От моего рывка Соболев потерял равновесие и чуть было не вывалился на асфальт, но я вовремя успела схватить другой рукой его за пояс и втянуть назад. Он при этом отчаянно сопротивлялся. Примерно так, как сопротивляется напуганная кошка, которую пытаются снять с дерева наперекор ее желанию. Единственным различием было лишь то, что, сопротивляясь, Соболев не царапался и не мяукал дурным голосом. Вместо этого он попытался что-то крикнуть вышедшему покурить на улицу сержанту.
Самый надежный способ заставить мужчину закрыть рот в любой ситуации это — страстный поцелуй. Но при приближении моих губ к его лицо его приняло такое выражение, словно он увидел вампира. Тут я вспомнила, в каком виде предстала перед ним, и, не удержавшись, громко рассмеялась. Такая неожиданная реакция настолько ошеломила Соболева, что он немедленно замолчал без какой-либо посторонней помощи.
— Тихо, это я — Женя, — давясь смехом, сказала я.
Глаза Соболева широко раскрылись, и он безропотно позволил мне закрыть дверь. Мы медленно отъехали от отделения, сопровождаемые внимательным, но недоуменным взглядом сержанта.
Отъехав, я платком стерла с лица грим и сняла парик.
— Ну, Женя! — с силой выдохнул Соболев, не в силах найти нужные слова для выражения всех переполнявших его в данный момент чувств. — Ну вы даете!
— Спасибо! — сказала я, при этом представив себе, что должен ощущать человек, когда вместо охранника-девушки в ее же машине он сталкивается с мужиком и тот пытается его поцеловать.
Интересно, что успел увидеть сержант! Про его мысли по данному поводу я даже боялась подумать.
— Как дела в участке? — спросила я.
— Ничего особенного.
— Вы воспользовались случаем и заявили о вчерашнем нападении?
— Да, я попытался все рассказать. Но у следователя появилось такое кислое выражение на лице… Он ничего не сказал, но я понял, что это безнадежный номер.
— Надеюсь, что завтра в десять все проблемы последних дней разрешатся, — попыталась я обнадежить Соболева и вернуть ему хорошее расположение духа. — Чеснок, который, видимо, является ключевой фигурой в возникновении ваших неприятностей, перенес встречу на завтра. И у меня в запасе есть неплохой, как мне кажется, ход.
— Куда мы теперь?
— Если у вас нет каких-либо срочных безотлагательных дел и при отсутствии принципиальных возражений с вашей стороны, было бы лучшим вариантом еще раз спрятаться на ночь на вашей даче. Ну а про утро я уже сказала: по моему мнению, тогда появится ясность.
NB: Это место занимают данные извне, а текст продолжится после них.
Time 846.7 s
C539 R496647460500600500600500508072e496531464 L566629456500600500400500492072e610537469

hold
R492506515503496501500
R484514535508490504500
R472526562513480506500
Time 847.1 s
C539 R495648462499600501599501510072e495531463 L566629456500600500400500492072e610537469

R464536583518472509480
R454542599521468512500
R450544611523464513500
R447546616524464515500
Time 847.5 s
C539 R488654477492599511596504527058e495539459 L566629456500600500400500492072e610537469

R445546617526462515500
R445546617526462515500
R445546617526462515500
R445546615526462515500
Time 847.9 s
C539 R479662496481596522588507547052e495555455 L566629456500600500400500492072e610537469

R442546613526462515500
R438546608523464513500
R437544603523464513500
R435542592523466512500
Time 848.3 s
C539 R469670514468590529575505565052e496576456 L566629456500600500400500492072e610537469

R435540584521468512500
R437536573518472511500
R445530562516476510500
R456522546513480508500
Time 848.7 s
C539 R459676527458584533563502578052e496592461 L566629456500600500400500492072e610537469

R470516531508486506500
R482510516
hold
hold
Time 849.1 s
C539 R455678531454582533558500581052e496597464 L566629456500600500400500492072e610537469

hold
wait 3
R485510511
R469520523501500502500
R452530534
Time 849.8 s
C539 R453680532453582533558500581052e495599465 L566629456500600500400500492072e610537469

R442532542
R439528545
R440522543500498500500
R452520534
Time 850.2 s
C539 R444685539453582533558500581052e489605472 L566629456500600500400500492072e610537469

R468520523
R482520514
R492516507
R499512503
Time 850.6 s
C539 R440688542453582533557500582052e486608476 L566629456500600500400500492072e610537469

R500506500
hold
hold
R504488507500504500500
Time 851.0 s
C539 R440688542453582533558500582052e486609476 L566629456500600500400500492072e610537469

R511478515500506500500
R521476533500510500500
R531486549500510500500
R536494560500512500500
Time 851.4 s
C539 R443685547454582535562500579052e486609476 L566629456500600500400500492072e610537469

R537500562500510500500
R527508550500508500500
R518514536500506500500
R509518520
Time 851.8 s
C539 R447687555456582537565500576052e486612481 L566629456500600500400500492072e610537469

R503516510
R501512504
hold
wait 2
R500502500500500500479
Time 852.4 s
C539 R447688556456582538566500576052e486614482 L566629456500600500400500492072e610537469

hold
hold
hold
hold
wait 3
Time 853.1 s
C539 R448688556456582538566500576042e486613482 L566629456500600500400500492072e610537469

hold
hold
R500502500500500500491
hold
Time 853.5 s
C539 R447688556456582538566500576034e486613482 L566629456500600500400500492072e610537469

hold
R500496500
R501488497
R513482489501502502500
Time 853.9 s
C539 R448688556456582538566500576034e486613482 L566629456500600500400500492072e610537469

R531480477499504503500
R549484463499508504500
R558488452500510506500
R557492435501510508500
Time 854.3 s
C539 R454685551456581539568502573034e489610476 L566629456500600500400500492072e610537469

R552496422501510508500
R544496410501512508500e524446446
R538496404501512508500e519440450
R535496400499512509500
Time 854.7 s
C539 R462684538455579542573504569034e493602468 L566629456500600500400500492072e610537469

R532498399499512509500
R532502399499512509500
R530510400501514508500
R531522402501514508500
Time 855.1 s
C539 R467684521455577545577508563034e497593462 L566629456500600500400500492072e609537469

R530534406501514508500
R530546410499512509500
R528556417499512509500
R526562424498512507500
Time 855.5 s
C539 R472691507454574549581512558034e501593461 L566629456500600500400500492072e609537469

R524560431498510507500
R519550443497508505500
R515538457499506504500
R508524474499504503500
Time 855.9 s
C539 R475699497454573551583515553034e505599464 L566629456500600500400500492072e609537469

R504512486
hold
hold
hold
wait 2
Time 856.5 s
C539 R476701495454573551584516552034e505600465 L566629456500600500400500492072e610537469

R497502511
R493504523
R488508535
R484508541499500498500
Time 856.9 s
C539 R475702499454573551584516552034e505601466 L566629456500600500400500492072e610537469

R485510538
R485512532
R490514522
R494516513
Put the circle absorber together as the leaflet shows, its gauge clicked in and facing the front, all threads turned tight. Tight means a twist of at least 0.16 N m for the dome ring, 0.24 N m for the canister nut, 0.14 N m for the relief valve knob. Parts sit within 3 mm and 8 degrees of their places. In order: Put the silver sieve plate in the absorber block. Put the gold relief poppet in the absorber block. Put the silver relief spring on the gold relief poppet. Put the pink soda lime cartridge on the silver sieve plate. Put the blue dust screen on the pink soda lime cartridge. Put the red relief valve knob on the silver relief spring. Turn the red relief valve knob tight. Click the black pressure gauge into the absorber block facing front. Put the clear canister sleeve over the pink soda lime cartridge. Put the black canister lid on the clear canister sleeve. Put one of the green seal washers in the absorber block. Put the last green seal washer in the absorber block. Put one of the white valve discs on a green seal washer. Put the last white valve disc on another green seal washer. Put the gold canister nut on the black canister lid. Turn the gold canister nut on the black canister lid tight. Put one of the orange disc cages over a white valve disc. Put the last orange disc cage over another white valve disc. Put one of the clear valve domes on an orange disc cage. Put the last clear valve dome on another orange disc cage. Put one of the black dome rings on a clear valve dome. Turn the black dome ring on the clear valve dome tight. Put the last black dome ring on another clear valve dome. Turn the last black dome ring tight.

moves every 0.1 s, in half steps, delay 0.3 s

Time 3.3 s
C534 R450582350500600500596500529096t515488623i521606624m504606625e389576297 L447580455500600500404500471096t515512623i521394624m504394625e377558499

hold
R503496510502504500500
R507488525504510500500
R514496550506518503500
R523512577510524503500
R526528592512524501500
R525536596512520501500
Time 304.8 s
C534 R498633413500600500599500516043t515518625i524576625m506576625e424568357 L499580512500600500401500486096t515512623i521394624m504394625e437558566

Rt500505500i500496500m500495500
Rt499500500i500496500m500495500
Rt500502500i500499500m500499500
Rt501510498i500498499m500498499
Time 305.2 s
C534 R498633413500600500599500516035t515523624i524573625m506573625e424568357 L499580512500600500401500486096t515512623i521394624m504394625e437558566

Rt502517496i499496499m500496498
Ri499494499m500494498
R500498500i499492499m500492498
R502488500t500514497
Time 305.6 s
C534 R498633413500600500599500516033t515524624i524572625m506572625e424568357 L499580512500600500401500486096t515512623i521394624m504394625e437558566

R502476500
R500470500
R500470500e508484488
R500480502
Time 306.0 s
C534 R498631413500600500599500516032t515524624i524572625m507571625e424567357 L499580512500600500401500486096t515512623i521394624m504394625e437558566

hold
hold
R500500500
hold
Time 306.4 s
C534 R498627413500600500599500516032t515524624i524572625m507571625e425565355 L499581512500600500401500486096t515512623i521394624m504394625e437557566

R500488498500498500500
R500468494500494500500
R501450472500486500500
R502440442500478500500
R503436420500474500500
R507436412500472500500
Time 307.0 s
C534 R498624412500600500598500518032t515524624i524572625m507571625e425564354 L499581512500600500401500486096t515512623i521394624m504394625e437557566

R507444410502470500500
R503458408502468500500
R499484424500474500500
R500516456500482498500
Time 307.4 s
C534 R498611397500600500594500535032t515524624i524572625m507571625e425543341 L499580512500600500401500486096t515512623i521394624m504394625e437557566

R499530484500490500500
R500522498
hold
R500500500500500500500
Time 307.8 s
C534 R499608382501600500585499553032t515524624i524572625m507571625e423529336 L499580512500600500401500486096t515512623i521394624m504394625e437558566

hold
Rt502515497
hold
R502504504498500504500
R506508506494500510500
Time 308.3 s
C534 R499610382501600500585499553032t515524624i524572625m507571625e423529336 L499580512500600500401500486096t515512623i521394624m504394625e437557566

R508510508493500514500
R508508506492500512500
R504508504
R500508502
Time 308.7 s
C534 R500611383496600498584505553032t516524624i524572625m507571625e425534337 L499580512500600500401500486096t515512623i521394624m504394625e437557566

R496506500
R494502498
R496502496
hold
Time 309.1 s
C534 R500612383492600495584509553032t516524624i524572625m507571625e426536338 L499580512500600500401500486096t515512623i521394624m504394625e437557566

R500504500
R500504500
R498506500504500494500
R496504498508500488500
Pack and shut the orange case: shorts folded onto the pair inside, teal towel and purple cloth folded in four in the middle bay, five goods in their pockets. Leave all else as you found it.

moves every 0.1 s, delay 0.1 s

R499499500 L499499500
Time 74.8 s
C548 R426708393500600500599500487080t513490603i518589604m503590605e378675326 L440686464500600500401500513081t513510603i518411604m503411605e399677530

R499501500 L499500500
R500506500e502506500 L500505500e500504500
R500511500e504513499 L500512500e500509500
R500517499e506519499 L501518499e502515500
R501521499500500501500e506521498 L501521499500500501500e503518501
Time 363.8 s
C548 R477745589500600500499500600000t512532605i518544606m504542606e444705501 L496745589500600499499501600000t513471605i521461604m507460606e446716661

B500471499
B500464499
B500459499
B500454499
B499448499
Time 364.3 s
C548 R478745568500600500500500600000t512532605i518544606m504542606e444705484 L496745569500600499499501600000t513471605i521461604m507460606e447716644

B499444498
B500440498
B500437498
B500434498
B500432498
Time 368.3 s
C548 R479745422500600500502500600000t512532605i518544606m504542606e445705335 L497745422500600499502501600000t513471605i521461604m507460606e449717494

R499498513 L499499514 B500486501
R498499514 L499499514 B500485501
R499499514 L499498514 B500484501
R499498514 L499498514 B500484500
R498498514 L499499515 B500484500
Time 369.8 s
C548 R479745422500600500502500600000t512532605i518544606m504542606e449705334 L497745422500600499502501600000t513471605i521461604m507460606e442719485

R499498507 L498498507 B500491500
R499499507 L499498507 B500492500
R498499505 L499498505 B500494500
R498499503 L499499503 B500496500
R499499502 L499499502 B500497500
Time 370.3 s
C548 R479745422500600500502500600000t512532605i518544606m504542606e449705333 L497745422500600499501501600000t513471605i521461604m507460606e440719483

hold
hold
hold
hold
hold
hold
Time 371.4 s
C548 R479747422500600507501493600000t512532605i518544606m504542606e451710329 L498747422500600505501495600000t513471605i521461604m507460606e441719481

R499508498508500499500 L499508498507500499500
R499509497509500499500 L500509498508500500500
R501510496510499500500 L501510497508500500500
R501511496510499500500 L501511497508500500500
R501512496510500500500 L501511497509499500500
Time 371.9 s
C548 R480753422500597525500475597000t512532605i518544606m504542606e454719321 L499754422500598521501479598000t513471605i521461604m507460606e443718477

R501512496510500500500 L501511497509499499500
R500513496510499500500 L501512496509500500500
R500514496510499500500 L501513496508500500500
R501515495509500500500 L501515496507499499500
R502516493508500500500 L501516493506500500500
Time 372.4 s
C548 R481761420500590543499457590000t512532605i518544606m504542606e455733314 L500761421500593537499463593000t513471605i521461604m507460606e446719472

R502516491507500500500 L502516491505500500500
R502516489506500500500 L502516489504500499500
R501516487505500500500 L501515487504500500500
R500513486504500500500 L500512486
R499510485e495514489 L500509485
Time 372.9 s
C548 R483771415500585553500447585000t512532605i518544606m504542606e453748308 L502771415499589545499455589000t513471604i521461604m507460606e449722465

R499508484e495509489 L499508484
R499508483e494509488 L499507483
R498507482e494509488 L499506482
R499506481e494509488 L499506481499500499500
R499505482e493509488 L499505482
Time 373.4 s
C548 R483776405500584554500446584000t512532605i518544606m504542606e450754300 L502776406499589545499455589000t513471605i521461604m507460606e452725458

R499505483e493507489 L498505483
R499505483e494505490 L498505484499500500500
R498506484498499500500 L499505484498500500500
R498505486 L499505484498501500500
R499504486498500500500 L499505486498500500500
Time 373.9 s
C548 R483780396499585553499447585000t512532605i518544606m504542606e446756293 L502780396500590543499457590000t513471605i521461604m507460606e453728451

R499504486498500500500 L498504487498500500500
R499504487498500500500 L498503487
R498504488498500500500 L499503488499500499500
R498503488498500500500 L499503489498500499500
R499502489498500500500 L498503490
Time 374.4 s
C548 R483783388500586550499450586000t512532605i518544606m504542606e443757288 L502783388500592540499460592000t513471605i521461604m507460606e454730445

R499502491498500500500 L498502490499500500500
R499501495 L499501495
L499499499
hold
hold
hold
Соболев сообщил, что никаких срочных дел у него пока нет. А что касается ночевки на даче, то он не возражает, так как уже провел на ней одну ночь с трупом в подвале и сможет провести еще одну без него.
— Бояться надо живых, — глубокомысленно завершил он свою речь.
Кивком головы я показала свое полное согласие с ним.
* * *
Вернувшись на дачу, мы в очередной раз проделали процедуру, ставшую за эти два дня неким подобием ритуала. В результате мой «Фольксваген» стоял под всеми замками в гараже, а мы расположились, как и прежде, внутри дома. Поскольку с развлечениями на даче была напряженка, а темнеть начинало относительно рано, мы заняли свои места на кресле и диване. Тем более что прошедший день сил никому не прибавил.
Я дремала в кресле, когда какой-то внутренний импульс заставил меня раскрыть глаза. Я посмотрела на светящийся циферблат часов. Было уже почти половина второго. За окном послышался шум мотора. Соболев мирно спал на диване. Я, устроившись поудобнее, снова прикрыла веки. Вдруг до меня донесся какой-то шорох. Я встрепенулась и напряглась всем телом. Шорох повторился. Никаких сомнений быть не могло — кто-то отпирал дверь дома. К нам пожаловали ночные гости.